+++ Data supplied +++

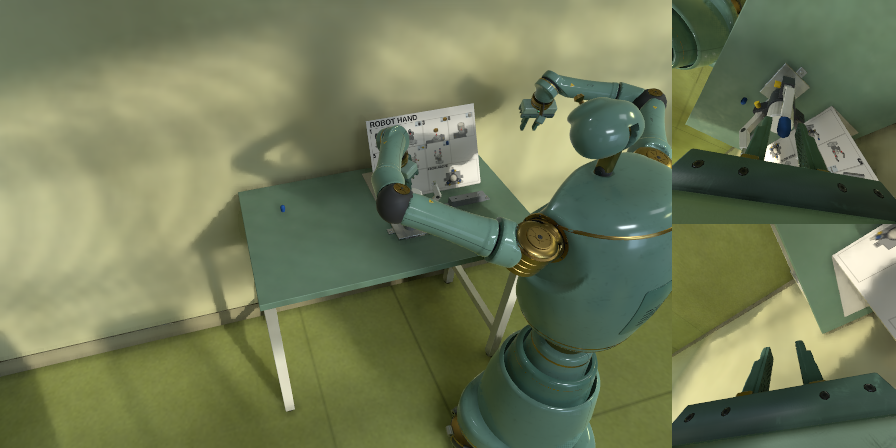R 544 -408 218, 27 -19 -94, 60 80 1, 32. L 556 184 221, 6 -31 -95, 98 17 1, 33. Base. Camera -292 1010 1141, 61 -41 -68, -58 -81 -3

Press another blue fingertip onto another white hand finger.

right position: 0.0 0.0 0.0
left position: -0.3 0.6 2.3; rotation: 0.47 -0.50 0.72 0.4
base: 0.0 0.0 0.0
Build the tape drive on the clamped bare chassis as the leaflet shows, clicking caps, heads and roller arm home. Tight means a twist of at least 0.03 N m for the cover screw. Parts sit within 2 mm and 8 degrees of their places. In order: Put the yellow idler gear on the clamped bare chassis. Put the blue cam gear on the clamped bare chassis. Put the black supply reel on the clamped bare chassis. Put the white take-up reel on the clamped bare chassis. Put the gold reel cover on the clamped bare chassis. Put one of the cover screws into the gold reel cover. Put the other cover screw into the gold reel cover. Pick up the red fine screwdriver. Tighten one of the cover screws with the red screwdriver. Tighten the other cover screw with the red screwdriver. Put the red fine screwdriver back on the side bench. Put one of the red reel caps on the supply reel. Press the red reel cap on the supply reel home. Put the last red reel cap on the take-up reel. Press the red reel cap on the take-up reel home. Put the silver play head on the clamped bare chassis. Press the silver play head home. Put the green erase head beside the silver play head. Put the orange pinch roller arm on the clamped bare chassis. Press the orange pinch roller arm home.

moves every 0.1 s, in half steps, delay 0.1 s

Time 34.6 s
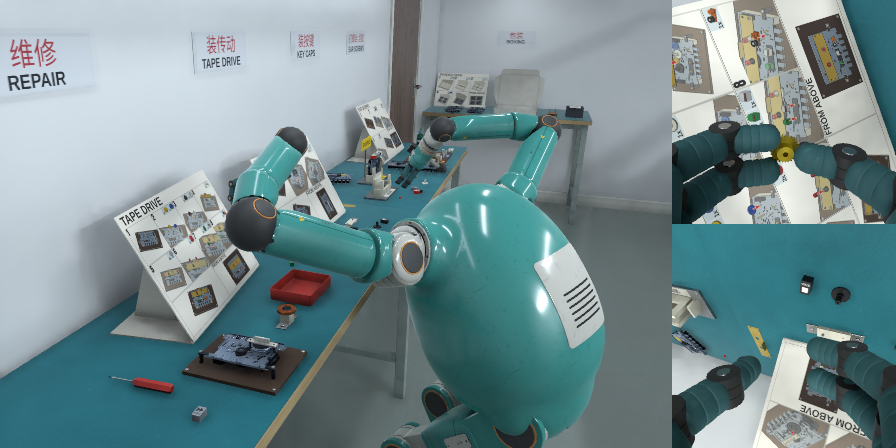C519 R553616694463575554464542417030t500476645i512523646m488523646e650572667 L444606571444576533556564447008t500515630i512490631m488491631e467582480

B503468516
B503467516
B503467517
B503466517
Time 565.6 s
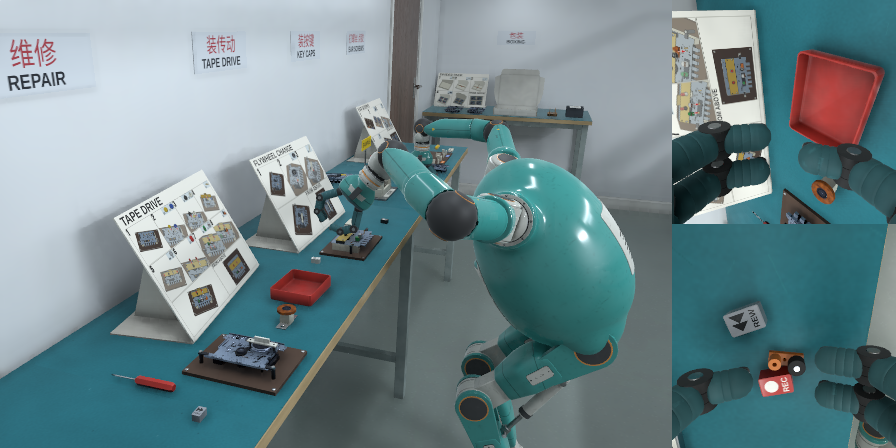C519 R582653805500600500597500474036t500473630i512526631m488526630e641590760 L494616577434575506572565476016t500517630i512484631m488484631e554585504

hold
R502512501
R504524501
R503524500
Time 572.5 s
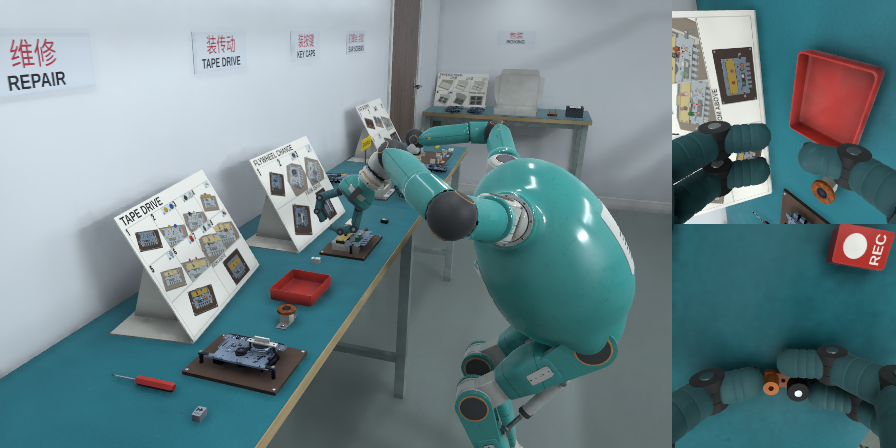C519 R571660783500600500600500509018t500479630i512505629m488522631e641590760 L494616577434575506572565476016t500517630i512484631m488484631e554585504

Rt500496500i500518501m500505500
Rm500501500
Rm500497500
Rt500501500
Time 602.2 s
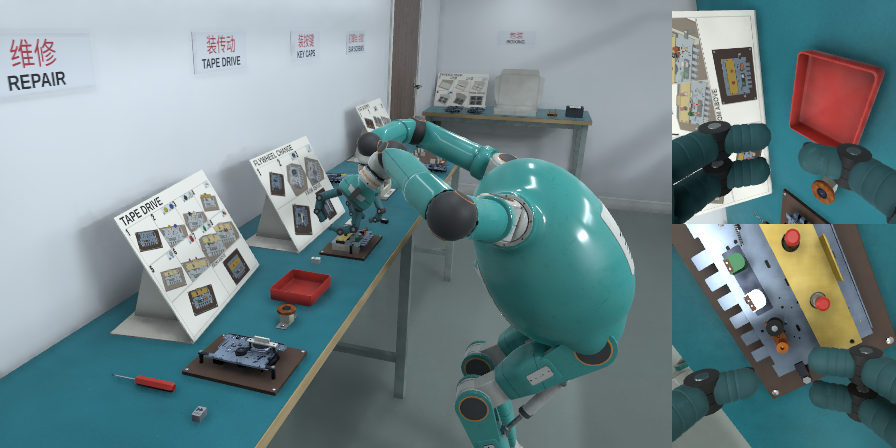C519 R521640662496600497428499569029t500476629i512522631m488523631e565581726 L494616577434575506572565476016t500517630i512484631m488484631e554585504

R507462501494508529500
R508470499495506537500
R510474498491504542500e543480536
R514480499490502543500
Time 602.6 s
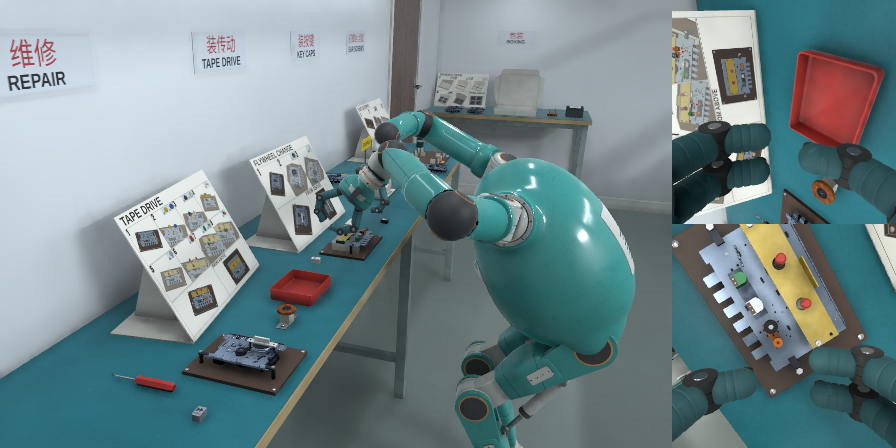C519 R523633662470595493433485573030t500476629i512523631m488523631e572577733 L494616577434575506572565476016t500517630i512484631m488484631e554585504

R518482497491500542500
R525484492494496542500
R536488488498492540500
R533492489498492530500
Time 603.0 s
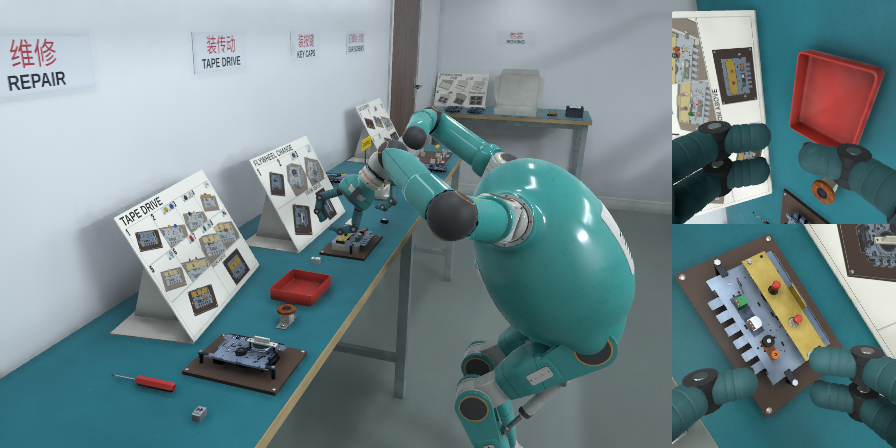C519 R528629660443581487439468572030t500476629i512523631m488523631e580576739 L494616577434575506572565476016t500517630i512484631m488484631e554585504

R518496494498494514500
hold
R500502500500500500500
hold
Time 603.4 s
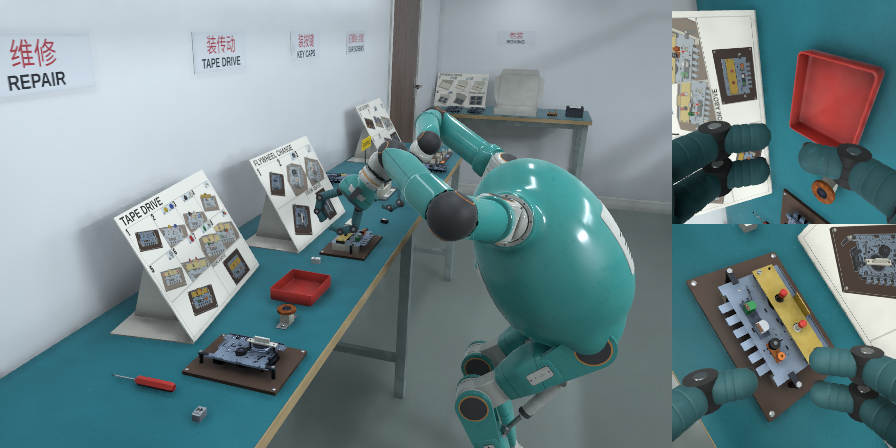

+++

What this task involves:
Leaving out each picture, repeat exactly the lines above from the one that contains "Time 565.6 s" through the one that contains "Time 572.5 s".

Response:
Time 565.6 s
C519 R582653805500600500597500474036t500473630i512526631m488526630e641590760 L494616577434575506572565476016t500517630i512484631m488484631e554585504

hold
R502512501
R504524501
R503524500
Time 572.5 s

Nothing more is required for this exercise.